Вдоль пар прошел капо, привычно переписывая номера обессилевших; на проверке он отчитается за них, а через два-три дня напрочь вычеркнет из своих списков; прибудут новые, займут опустевшие места на нарах, у тачек и кувалд, в каменоломнях, у различных машин и станков. Мысли у Захара текли медленно и сонно; и это состояние замедленности в себе и вокруг нравилось ему, как бы закрывало от него все, что должно было произойти. И вместе с тем он чутко и безошибочно определял все происходящее кругом, команды капо и охранников, неумолимо потекший распорядок концлагеря, который ничто, кроме смерти, остановить не могло. И это неумолимое течение раз и навсегда установленного порядка уже властно подчиняло себе и оставшуюся часть его, Захара Дерюгина, жизни, и хотя он еще пытался сопротивляться, приближалось наступление конца; Захар слегка вздохнул, сразу чувствуя боль во всей груди. Вечером кто-нибудь принесет ему, если капо разрешит, миску похлебки, в обед же больным есть не полагалось; а затем, если он не найдет в себе силы встать и на второй день, явятся с носилками из похоронной команды мусорщики, как их все называют, правда, перед этим по блокам должны пройти врачи.
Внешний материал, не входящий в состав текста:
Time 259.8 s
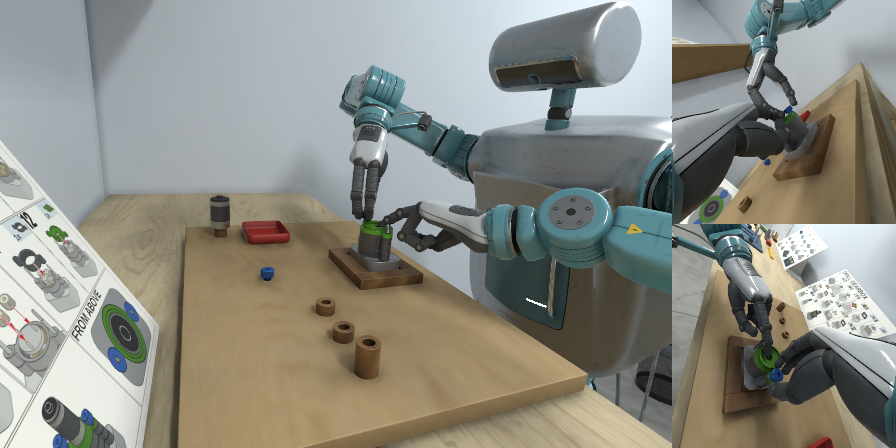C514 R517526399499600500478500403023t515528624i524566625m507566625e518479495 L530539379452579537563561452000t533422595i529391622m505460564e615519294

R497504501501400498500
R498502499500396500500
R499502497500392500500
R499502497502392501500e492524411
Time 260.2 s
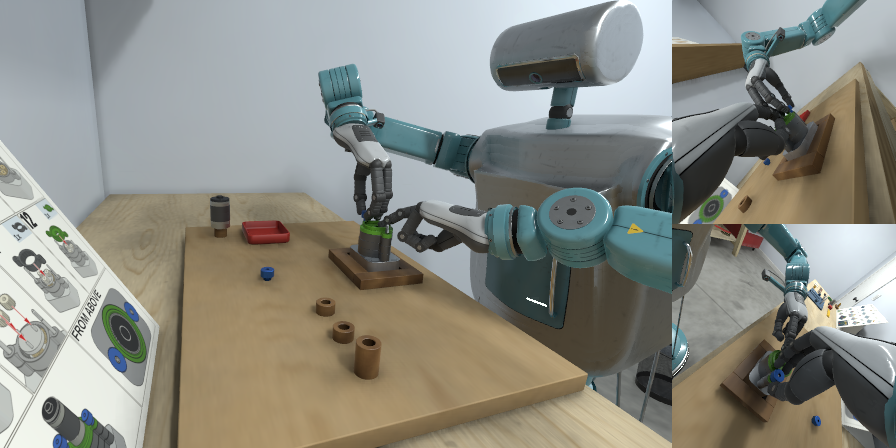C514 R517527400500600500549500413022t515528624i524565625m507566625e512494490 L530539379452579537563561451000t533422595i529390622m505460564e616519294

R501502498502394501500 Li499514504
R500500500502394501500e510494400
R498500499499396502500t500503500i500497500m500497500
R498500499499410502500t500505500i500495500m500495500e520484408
Отволокут или в карантинный блок, или сразу туда, в штабеля. А ведь где-то есть Густищи, поля, простор, дети… Неужто все это сгинуло? Не может такого быть, тесен мир с нар концлагеря, но он-то какой-никакой, а есть и всегда будет.
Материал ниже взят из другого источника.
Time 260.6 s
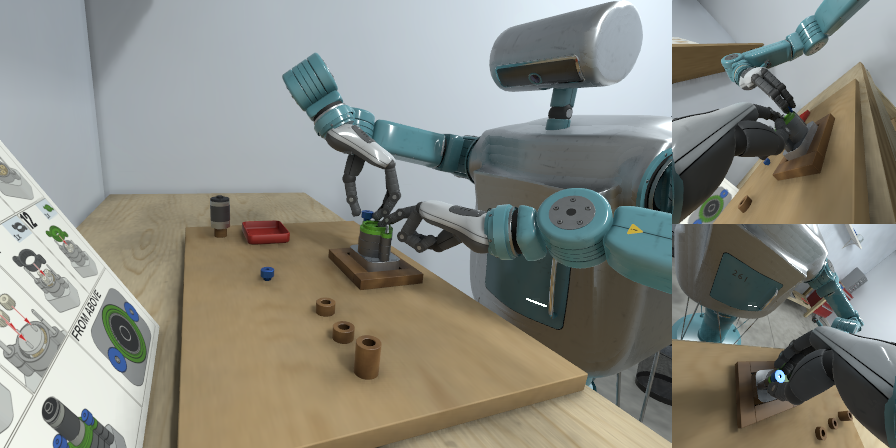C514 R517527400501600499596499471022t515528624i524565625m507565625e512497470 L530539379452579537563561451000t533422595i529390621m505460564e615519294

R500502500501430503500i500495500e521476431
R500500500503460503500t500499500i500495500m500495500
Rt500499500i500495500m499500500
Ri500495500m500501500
Захар вспомнил, что здесь, в концлагере, и земляки есть, Аким Поливанов да Харитон Антипов, и если бы им сообщить как-нибудь, встретиться бы… Что-то с ним опасное… всего три месяца в этом концлагере – и готов. Сгорел. А из-за чего сгорел-то? – мучил себя Захар. Из-за какой-то дурацкой мыши, это же курам на смех, мышь пропала, и он свалился, и сам знает, что теперь уже не встать.
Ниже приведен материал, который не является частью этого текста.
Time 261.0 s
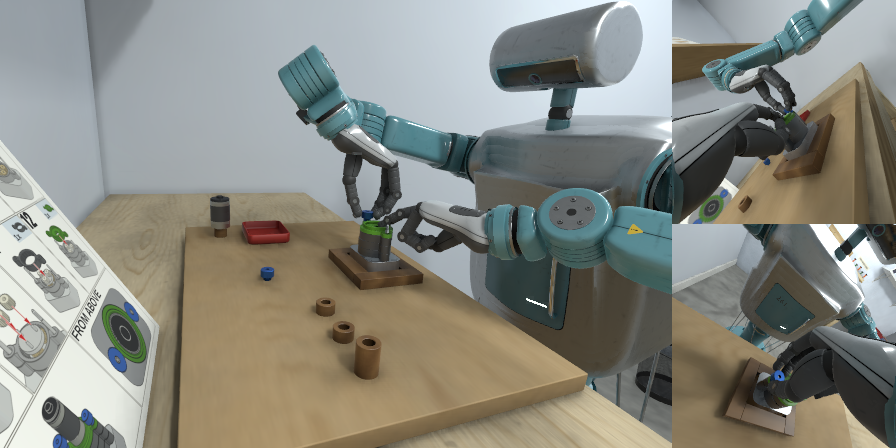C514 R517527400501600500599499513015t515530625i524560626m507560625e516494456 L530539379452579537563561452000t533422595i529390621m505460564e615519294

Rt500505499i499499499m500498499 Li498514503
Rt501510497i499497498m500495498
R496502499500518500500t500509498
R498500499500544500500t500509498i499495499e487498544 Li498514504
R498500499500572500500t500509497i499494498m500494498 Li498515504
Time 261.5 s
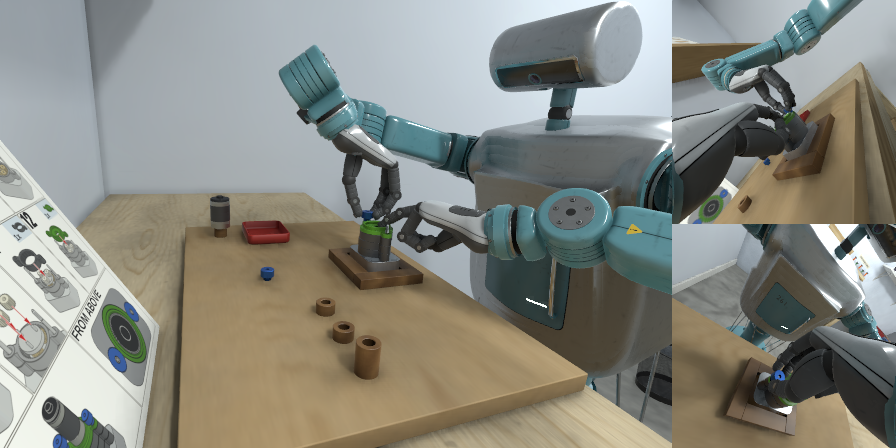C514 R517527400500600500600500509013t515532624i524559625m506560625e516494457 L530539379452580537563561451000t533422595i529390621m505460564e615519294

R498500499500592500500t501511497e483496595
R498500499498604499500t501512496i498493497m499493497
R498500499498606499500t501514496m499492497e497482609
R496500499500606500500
Захар лежал, как и положено, головой к проходу; в блоке, кроме десятка-другого обессилевших и больных, никого не было, но Захар все время слышал и чувствовал не только жизнь этих больных, но словно бы и отдельную от всего жизнь самого блока; он покосился в одну, другую сторону прохода, опять закрыл глаза. Есть уже не хотелось, пить тоже; какой-то полусон-полубред навалился на него, и он весь день прометался на нарах и очнулся лишь вечером, когда его сосед Петр Асташков принялся тормошить его; Захар выпил жестянку бурды и опять впал в оцепенелое полузабытье. На другой день он все-таки почувствовал, когда возле него остановился лагерный врач, приподнял голову, забормотал что то. Врач брезгливо бросил несколько слов стоявшему рядом с ним санитару, тот записал номер, и участь Захара Дерюгина была решена; ближе к вечеру пришли из похоронной команды мусорщики, или, как их еще называли, «дворовые вороны», с носилками, сволокли его с нар, но этого он уже не чувствовал, теперь он был все время без памяти.